- Born: Lee Black Childers July 24, 1945 Jefferson County, Kentucky, U.S.
- Died: April 6, 2014 (aged 68) Los Angeles, California
- Education: Kentucky Southern College
- Occupations: Photographer; writer; rock music manager;
- Notable work: Andy Warhol's Pork
- Parent(s): Ova Childers, Harriet Black

= Leee Black Childers =

American photographer and manager (1945–2014)

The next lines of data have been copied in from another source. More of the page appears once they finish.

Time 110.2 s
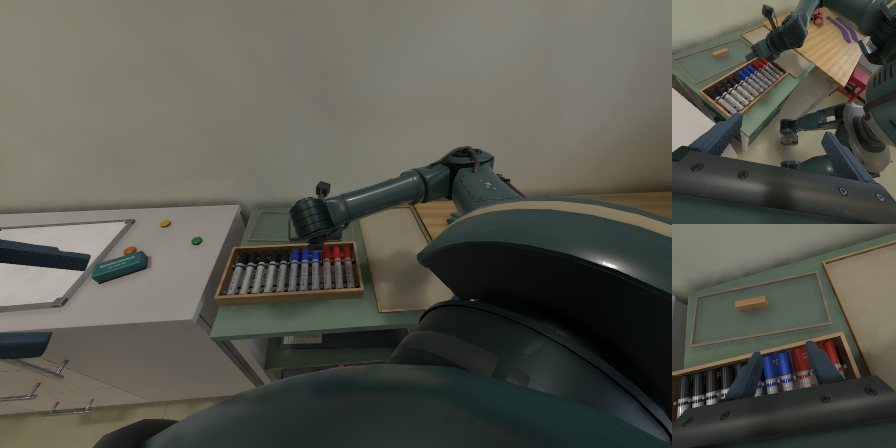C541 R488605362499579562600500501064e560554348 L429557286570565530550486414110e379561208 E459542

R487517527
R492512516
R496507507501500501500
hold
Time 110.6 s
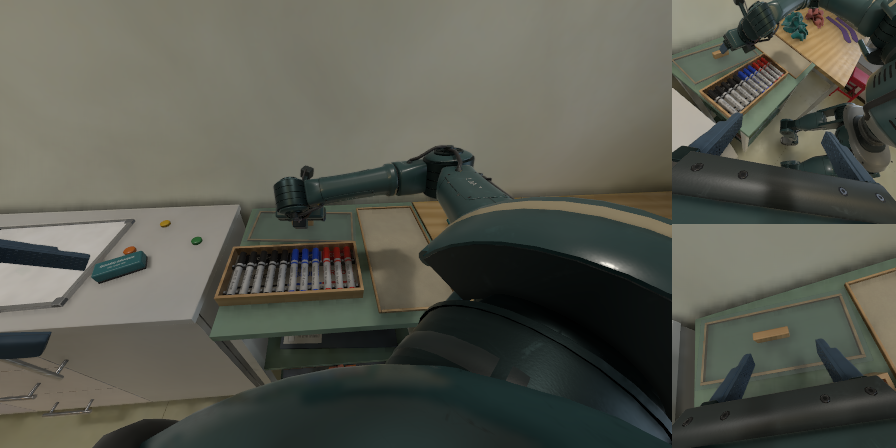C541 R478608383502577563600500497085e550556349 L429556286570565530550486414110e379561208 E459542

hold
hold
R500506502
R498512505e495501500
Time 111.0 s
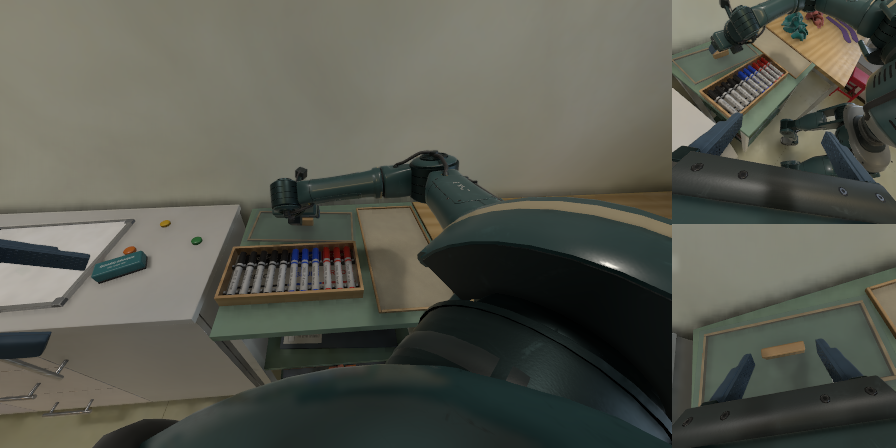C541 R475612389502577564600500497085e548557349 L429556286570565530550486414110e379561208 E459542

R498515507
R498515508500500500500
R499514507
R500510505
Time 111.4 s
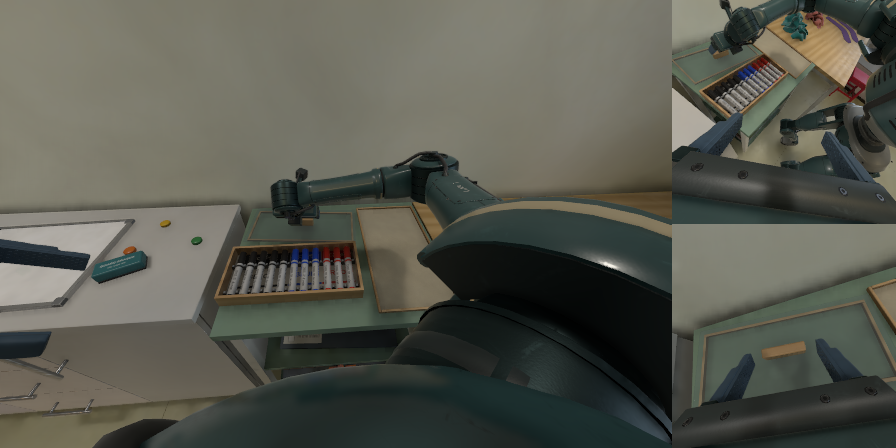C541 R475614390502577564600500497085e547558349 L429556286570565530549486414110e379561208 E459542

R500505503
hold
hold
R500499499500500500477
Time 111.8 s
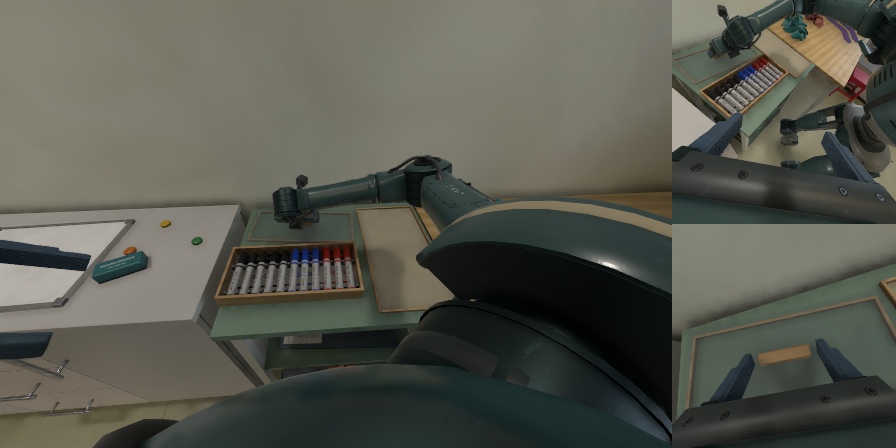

Leee Black Childers (July 24, 1945 – April 6, 2014) was an American photographer, writer and rock music manager, who "recorded the legacy of a theatrical cross over between rock music and gay culture." Born Lee Black Childers in Jefferson County, Kentucky he started to spell his name with three rather than two "e"s as a child.

==Biography==
Leee Black Childers was born on July 24, 1945, in or near Louisville, Kentucky, to Ova Childers, a railroad switchman, and Harriet Black, who later went by Kathlyn Black Stone. He had two brothers, Larry and Henry. He attended Kentucky Southern College before moving to San Francisco, California, and later, in 1968, to New York City where he witnessed the Stonewall Riots.

He began taking photographs of drag queens and was encouraged by Andy Warhol to work as a photographer, gaining a reputation for his portraits of the artists, musicians, and others who passed through the Factory in New York. Childers photographed the nightlife and later the punk scene of New York City. When he was 24 years old, he moved from Kentucky to San Francisco.

In the early 1970s, Childers was a stage manager and photographer for Warhol's only stage production Pork, directed by Tony Ingrassia at the Roundhouse in London. His photographs from the production were part of the exhibit, "Warhol Live: Music and Dance in Warhol's Work," at the Andy Warhol Museum in 2009. Childers was also the stage manager for Jackie Curtis’s play Femme Fatale in 1970. He was an assistant to Warhol at the Factory between 1982 and 1984, and took photographs of visiting celebrities, counter-cultural figures and musicians, particularly of punk rock and new wave music stars, such as Ruby Lynn Reyner, Debbie Harry, Jayne County, and the Sex Pistols. He worked as a tour manager for David Bowie, Iggy Pop, Johnny Thunders, and Mott the Hoople, among others. David Bowie was a fan of Andy Warhol's work, and because of that he hired several of the people that were involved in the production of Pork, which included: Leee Black Childers, Cherry Vanilla, and Tony Zanetta. In his time with David Bowie, Childers became his official tour photographer for Ziggy Stardust. Leee Black Childers's relationship with Bowie got him a job at his record management company MainMan.

In 2012, he published Drag Queens, Rent Boys, Pick Pockets, Junkies, Rockstars and Punks, a collection of some of his photographs and their backgrounds, which was the subject of exhibitions in London in 2011 and Los Angeles, California, in March 2014. Childers's photographs of the punk scene are known worldwide.

In 2016, Childers's 2010 interview was featured in Danny Says, appearing alongside Danny Fields, Iggy Pop, and Alice Cooper.

Childers died in Los Angeles on April 6, 2014, at the age of 68, from undisclosed causes. At the time of his death, he lived in Brooklyn, New York.